Harry und ich haben uns auf die Rücksitzbank gekuschelt, während der Taxifahrer den Wagen zu meiner Wohnadresse bringt.
"Wir wollten dich eigentlich überraschen", haucht Harry leise, drückt meine Hand ein wenig fester und lächelt liebevoll.
"Stattdessen hast du mir mal wieder das Taxi geklaut", stelle ich lachend fest und kuschele mich enger an ihn, da die Kälte sich in meinem Körper immer mehr ausbreitet. Ich muss dringend in trockene Kleidung. "Wie lange bleibt ihr?".
Voller Hoffnung sehe ich meinen Freund an, doch bevor er antworten kann, schaltet Niall sich erneut dazwischen. "Ich bleibe fünf Tage, Harry weiß es noch nicht".

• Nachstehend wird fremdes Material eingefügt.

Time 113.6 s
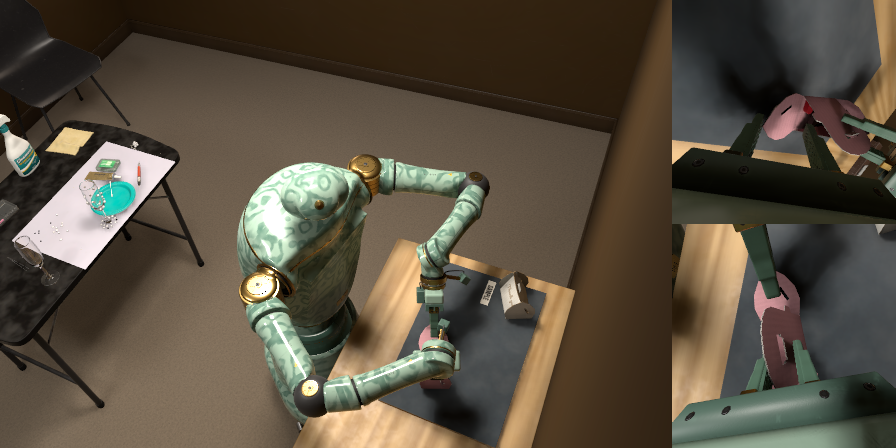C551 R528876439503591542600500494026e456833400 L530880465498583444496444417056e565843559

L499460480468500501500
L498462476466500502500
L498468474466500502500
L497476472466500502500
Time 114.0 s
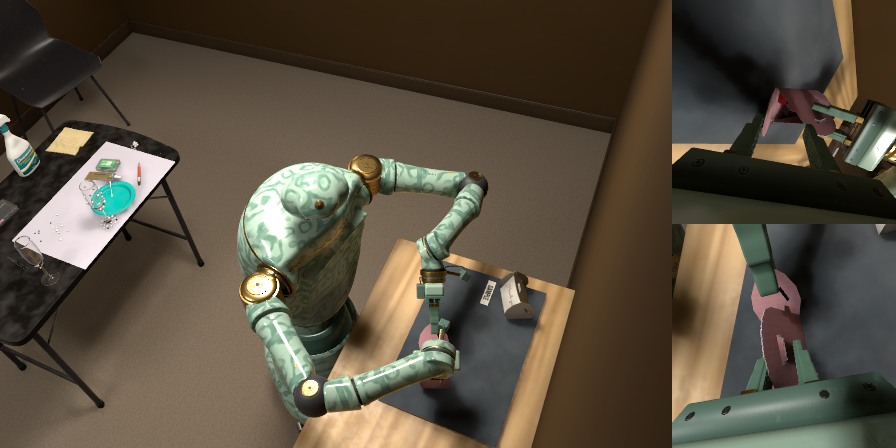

Überrascht sehe ich meinen Freund an, der mich allerdings wieder nur liebevoll anlächelt und mich damit zu Wachs werden lässt.
"Ich habe mir zwei Wochen freigeschaufelt. Und dann gucke ich, was für Aufträge reinkommen. Vielleicht kann ich drei Wochen draus machen."
Das wäre wundervoll.
Drei ganze Wochen mit Harry an einem Stück. - Mein Herz explodiert gleich.

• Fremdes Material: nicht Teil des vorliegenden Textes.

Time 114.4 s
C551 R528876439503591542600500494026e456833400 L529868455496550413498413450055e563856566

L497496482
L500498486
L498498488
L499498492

Glückselig stibitze ich mir einen kurzen Kuss, ehe ich aus dem Fenster schaue und irritiert meine Stirn in Falten ziehe. "Wir sind hier falsch", stelle ich fest, will mich an den Fahrer wenden, doch Niall geht wieder dazwischen. "Nein, wir sind hier schon richtig."

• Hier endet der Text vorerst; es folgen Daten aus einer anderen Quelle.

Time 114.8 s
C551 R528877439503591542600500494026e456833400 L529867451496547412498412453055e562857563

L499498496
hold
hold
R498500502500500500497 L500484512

Ich kenne die Gegend. Sehr gut sogar.
"Du glaubst doch nicht, dass ich bei euch schlafe, wenn ihr euch mehrere Wochen nicht gesehen habt. Sorry, Louis, aber ich habe keine Lust darauf euch nackt in der Wohnung zu sehen und meine Ohren wollen euch auch nicht die ganze Zeit hören, wie ihr es miteinander treibt wie die Karnickel."
Schmunzelnd verdrehe ich die Augen und lache dann leise auf, als mir klar wird, wo Niall schlafen wird.
"Und du denkst bei Liam und Zayn ist das besser?".
Der Ire nickt. "Liam meinte, ich kann gerne bei ihnen schlafen. Sie haben ein Gästezimmer und ich sei gerne willkommen". Grinsend beiße ich mir auf meine Unterlippe. "Falls du es dir anders überlegen solltest, biete ich dir gerne meine Couch an. Sie ist wirklich sehr bequem".
Niall sieht mich irritiert an, aber ich sage mal lieber nichts dazu. Er wird schon früh genug merken, dass es bei Liam und Zayn vermutlich schlimmer sein wird, als bei Harry und mir.
Wir können uns zumindest zusammenreißen.